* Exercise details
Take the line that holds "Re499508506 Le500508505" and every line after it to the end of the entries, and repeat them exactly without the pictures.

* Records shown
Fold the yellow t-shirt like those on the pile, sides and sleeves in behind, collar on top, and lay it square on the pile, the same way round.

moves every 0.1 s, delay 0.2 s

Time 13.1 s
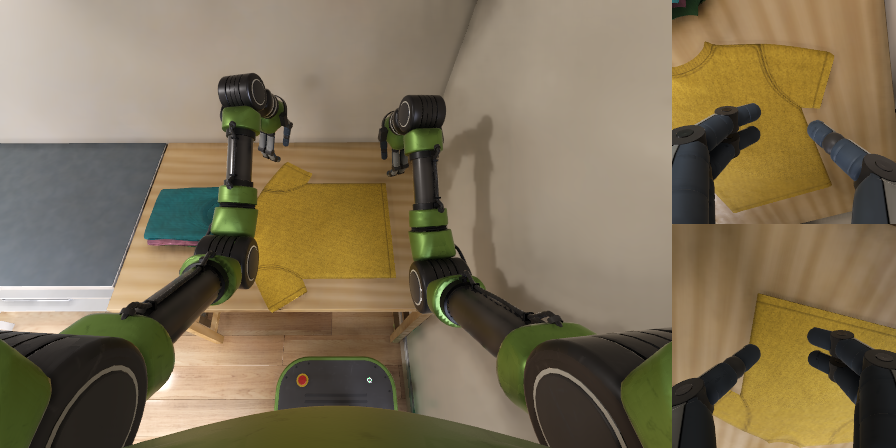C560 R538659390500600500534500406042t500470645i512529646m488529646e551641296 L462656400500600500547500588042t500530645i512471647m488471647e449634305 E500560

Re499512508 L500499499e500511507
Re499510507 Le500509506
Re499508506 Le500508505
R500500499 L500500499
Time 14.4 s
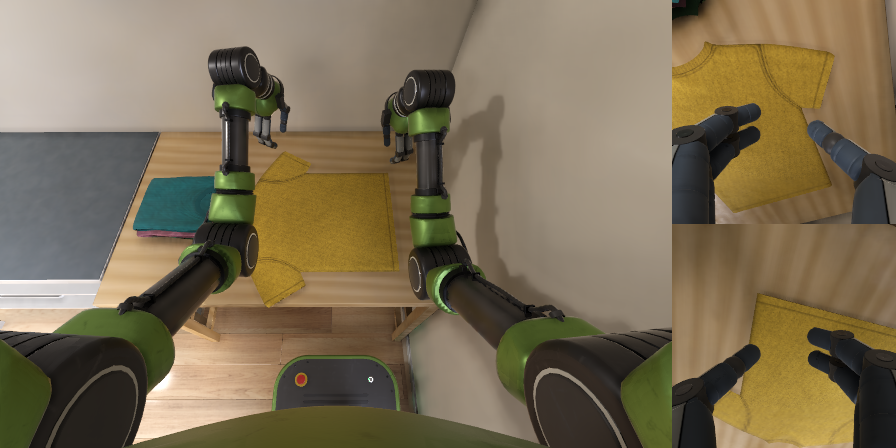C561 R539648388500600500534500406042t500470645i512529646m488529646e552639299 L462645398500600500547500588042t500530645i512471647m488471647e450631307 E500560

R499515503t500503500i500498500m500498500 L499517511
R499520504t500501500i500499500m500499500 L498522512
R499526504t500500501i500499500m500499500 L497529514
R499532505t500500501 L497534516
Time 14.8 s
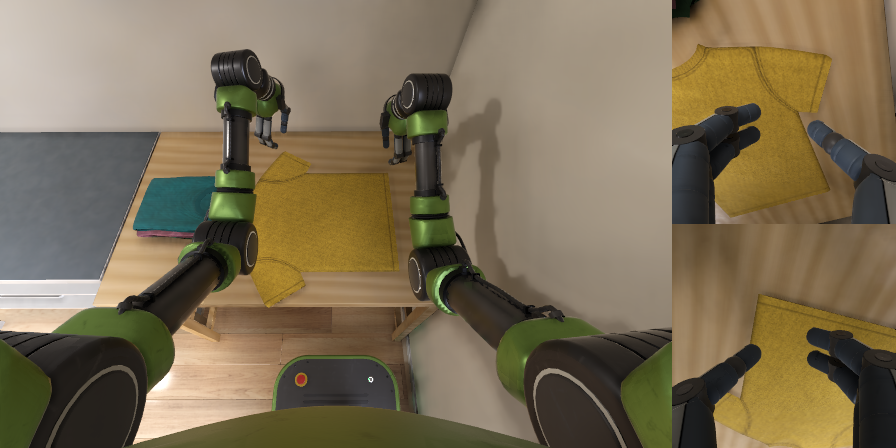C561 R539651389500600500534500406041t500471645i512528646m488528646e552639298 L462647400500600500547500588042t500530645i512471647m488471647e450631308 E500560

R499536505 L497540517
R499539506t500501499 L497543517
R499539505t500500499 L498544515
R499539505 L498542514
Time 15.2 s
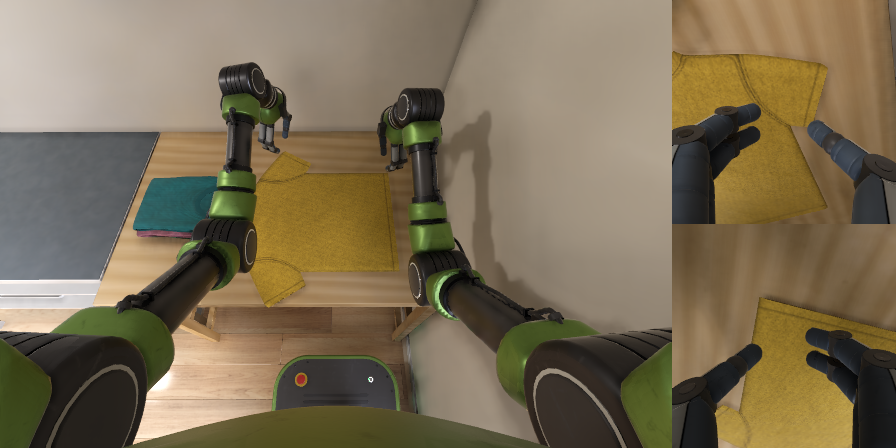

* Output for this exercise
Re499508506 Le500508505
R500500499 L500500499
Time 14.4 s
C561 R539648388500600500534500406042t500470645i512529646m488529646e552639299 L462645398500600500547500588042t500530645i512471647m488471647e450631307 E500560

R499515503t500503500i500498500m500498500 L499517511
R499520504t500501500i500499500m500499500 L498522512
R499526504t500500501i500499500m500499500 L497529514
R499532505t500500501 L497534516
Time 14.8 s
C561 R539651389500600500534500406041t500471645i512528646m488528646e552639298 L462647400500600500547500588042t500530645i512471647m488471647e450631308 E500560

R499536505 L497540517
R499539506t500501499 L497543517
R499539505t500500499 L498544515
R499539505 L498542514
Time 15.2 s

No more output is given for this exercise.